Survivor 38: Edge of Extinction premieres Wednesday

Yeah. The whole EoE concept probably started as a way to cut costs at Ponderosa.

It’s another challenge right? Aubry got an advantage to practice it.

I have to imagine keeping a crew out on Extinction is more expensive then Ponderosa.

My thoughts exactly. Also, the expense of keeping a few jurors at Ponderosa has to be such a tiny portion of the overall production budget that eliminating it doesn’t even remotely justify altering the whole show format.

I guess I forgot to load up my budget-cutting theory with winkies and smilies.

I’ve noticed that as well. Probst has talked about the importance of ritual in the game, explaining why he always says the same things in the same way at challenges and Tribal Councils. You have to figure there’s some significance to this change.

At this point, you can only accurately describe these people as *potential *jurors. Any of them could decide to hoist sail and leave the show; conversely, they could - one presumes - win a challenge and be back in the game.

But that doesn’t explain why they’re not being named, though.

I wonder if the next Extinction Island challenge will actually kick some people out as well as letting someone back in. The herd must be culled and the producers must know most of those people will never hoist the surrender flag.

Or maybe I’m off and they actually want to try a big jury.

They have trimmed things for time though, like the open credits. MAybe they figured it would take too long for Jeff to read every single name.

Now that they’ve moved to the group chat format, jury size doesn’t really matter.

I think it’s pretty clear at this point that the next (and final) challenge to see who wins their way back into the game will happen on finale night, I assume in the first hour.

Googling around, the finale will be May 15th, so three more weeks.

What? Why is that pretty clear?

That may be true, but my main gripe is that people who were voted out before the merge could potentially be voting among people they’ve never even met. That’s ridiculous to me. Just observing TC’s is not enough to cast an informed vote.

I don’t know, it just seems self-evident to me.

The first return from Extinction Island was OK, but the second one is way too late in the game and is everything I hate about these kick-off island concepts.

Jeff is the show-runner now and I thought he knew better than doing this.

This is exactly what I was going to say.

Maybe they should let all jurors watch extensive footage of what each finalist did throughout the game–even stuff that didn’t make air.

I would be interested in reading Probst on this.

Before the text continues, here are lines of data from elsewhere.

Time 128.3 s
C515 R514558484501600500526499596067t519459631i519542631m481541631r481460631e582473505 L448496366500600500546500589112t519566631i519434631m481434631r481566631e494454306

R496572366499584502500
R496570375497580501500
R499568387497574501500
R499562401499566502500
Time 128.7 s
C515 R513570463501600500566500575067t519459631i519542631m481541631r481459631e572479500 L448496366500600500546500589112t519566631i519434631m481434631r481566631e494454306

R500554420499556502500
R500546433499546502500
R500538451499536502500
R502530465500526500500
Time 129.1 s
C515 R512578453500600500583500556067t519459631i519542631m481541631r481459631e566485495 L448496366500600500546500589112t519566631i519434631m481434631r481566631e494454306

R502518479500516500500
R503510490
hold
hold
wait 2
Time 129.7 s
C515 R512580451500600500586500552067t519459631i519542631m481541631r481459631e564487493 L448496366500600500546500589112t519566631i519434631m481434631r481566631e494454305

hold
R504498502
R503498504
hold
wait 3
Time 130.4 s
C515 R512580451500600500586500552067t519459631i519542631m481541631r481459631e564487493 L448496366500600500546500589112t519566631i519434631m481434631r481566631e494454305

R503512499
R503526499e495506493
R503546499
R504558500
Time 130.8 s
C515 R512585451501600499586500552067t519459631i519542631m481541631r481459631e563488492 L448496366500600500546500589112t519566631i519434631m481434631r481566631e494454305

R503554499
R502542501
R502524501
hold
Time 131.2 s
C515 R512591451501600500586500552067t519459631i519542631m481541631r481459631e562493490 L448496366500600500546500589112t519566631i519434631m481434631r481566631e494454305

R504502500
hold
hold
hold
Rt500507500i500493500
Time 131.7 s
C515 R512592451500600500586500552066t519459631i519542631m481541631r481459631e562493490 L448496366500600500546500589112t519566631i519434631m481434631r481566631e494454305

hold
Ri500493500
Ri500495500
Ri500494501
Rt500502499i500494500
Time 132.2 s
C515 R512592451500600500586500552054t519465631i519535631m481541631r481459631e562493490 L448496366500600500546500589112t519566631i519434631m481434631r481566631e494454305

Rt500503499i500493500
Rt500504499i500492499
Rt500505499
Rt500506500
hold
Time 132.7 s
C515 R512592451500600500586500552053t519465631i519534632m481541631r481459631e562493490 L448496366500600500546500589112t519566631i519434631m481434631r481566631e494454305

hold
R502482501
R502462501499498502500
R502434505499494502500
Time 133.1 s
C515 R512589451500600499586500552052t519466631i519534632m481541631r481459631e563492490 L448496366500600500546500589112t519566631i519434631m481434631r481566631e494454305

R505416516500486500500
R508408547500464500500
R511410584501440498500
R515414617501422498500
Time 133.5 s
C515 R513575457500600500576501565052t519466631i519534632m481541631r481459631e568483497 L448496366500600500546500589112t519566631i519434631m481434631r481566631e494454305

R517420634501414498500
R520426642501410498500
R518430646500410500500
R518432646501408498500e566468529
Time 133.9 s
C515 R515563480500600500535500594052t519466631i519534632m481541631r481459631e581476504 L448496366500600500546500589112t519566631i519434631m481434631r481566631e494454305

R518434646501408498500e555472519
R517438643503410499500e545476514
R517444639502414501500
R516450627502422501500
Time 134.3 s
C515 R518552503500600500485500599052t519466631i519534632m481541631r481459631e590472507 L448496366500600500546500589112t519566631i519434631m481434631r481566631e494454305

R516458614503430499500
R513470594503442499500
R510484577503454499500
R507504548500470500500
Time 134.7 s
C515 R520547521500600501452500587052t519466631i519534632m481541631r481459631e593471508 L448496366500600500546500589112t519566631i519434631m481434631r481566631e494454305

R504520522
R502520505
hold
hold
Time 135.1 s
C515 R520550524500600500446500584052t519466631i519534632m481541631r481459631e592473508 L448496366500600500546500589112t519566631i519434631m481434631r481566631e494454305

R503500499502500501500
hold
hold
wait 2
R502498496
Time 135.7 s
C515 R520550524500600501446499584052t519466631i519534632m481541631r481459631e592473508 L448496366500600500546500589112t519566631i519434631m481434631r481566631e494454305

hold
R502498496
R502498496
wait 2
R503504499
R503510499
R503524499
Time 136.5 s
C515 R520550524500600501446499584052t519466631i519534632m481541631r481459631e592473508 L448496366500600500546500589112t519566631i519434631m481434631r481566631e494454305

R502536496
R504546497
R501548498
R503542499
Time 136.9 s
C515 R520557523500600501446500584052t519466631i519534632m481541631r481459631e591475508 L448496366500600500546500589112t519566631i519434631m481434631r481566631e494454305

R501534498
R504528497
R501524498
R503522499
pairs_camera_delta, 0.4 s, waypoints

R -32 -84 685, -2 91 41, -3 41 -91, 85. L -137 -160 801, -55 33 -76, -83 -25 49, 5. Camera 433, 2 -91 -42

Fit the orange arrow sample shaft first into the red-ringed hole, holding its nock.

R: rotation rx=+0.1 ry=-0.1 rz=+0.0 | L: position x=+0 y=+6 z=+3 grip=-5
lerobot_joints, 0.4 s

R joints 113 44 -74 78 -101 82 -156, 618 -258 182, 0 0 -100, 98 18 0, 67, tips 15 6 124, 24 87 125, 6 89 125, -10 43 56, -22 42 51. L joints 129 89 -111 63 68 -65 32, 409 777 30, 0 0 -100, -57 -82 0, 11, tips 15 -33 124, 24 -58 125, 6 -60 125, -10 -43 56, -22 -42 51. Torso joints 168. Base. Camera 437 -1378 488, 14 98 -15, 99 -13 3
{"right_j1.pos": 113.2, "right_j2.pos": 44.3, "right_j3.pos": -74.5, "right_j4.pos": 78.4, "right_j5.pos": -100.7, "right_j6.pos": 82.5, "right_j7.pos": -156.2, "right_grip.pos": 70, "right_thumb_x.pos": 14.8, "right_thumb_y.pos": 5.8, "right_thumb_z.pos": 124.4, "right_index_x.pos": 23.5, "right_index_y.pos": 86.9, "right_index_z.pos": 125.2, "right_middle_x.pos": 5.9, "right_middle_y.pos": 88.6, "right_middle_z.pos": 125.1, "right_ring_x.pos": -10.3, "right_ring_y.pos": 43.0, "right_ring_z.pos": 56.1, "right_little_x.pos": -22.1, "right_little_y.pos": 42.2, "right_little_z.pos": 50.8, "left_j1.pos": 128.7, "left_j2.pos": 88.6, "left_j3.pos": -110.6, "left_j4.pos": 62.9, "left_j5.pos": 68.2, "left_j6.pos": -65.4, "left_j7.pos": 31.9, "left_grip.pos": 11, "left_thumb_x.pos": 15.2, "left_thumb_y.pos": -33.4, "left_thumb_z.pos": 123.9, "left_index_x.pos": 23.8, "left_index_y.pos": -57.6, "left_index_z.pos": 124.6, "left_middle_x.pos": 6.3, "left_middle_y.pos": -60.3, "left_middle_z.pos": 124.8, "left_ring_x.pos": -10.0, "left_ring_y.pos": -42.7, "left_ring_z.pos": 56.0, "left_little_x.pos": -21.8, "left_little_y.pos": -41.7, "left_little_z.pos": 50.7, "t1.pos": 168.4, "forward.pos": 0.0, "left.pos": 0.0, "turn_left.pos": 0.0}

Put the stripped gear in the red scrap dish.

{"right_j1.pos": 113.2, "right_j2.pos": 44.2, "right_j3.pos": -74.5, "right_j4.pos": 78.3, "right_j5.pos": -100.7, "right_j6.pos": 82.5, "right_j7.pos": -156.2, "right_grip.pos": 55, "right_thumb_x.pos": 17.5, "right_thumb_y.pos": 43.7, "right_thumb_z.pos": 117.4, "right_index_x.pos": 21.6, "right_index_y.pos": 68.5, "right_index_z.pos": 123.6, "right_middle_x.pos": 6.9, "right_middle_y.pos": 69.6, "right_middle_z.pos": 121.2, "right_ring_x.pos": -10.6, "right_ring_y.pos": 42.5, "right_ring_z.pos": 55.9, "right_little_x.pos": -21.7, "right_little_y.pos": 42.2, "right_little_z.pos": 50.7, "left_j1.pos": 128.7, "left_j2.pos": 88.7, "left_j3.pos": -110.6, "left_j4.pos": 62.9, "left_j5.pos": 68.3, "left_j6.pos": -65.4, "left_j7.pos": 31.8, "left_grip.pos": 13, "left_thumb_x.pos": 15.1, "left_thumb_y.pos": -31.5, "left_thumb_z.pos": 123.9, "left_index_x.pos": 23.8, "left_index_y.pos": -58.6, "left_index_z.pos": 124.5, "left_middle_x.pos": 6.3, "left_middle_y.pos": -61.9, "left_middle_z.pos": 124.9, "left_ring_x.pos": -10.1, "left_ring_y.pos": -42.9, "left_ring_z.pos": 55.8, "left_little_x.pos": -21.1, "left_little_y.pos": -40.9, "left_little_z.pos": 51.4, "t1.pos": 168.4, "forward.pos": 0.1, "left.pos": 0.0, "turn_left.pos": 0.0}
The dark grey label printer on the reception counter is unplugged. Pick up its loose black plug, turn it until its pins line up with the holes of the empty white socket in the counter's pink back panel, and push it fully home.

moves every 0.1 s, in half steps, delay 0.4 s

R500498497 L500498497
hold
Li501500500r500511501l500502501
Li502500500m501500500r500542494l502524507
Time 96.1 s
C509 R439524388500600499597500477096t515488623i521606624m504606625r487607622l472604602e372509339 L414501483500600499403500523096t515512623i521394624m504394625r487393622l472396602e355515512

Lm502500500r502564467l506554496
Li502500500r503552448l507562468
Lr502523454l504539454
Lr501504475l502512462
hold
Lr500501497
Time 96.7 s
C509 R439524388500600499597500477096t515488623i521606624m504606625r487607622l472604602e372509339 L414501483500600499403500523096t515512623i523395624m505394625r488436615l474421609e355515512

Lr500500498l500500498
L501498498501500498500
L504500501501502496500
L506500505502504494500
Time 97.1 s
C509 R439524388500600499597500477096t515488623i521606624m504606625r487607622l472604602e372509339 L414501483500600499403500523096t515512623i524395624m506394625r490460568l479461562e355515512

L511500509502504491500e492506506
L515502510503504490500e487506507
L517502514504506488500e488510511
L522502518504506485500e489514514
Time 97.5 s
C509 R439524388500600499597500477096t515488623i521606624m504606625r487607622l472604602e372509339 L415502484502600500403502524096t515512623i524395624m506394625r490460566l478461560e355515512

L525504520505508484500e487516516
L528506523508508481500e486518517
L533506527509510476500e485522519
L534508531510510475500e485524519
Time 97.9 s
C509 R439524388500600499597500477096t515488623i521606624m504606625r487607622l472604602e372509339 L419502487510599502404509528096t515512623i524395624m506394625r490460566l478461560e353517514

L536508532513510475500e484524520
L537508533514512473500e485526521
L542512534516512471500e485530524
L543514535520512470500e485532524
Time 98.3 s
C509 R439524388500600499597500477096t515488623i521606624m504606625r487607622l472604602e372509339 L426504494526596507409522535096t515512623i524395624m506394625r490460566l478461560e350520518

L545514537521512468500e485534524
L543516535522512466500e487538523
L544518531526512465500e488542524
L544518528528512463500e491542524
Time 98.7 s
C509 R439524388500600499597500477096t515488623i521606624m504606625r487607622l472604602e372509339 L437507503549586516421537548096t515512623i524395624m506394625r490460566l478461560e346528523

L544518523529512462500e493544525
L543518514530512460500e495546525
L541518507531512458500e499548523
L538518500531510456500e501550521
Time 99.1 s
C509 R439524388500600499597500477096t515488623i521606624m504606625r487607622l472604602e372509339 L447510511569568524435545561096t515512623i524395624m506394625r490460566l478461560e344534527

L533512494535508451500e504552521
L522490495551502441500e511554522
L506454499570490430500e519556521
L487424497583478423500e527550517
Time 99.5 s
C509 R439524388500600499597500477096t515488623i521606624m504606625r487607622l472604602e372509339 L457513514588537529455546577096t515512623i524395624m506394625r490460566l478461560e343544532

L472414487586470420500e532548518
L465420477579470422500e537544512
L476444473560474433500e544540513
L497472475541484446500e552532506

I have noticed he says the exact same thing to start every challenge, but was never clear on exactly why this was so.

He’s said it somewhere. Basically it’s to build a tradition in a deliberate way. Sort of jumpstarting the feel of longevity by being slavish to “tradition” from day 1.

Well, they could have the return next week to soften that problem. If it was up to me, next EI challenge happens very soon and it’s combined with a slashing of numbers. Winner of the challenge goes back in the game, next four go to Ponderosa and the rest are gone.

The gist is this:

When the show was new, they recorded his explanations of tasks and so forth in ADR. Over time, they realized that Jeff gets it right on set and they started calling him “One Take Probst” because he almost always nails it live.

Now, they only use ADR on stuff when he messes up, which is rare.

Jeff uses a lot of the same phrases so they get it right on set. “Wanna know what you’re playin’ for?” “Sorry, got nothin’ for ya’.” And so forth.

A couple of my friends think a season of just the first bootees of every season is a great idea. I think that’s a horrible idea - first boots are booted for a clear reason. I recently looked through Dalton Ross’s list of first boots for every season, and I’d never want to see these people again!

That’s really not true. You can be voted out first for some pretty inconsequential things. All these people you never want to see again probably averaged 6 minutes of screen time to decide on them.

True, but in fairness, I never wanted to see Reem again well short of the 6 minute mark.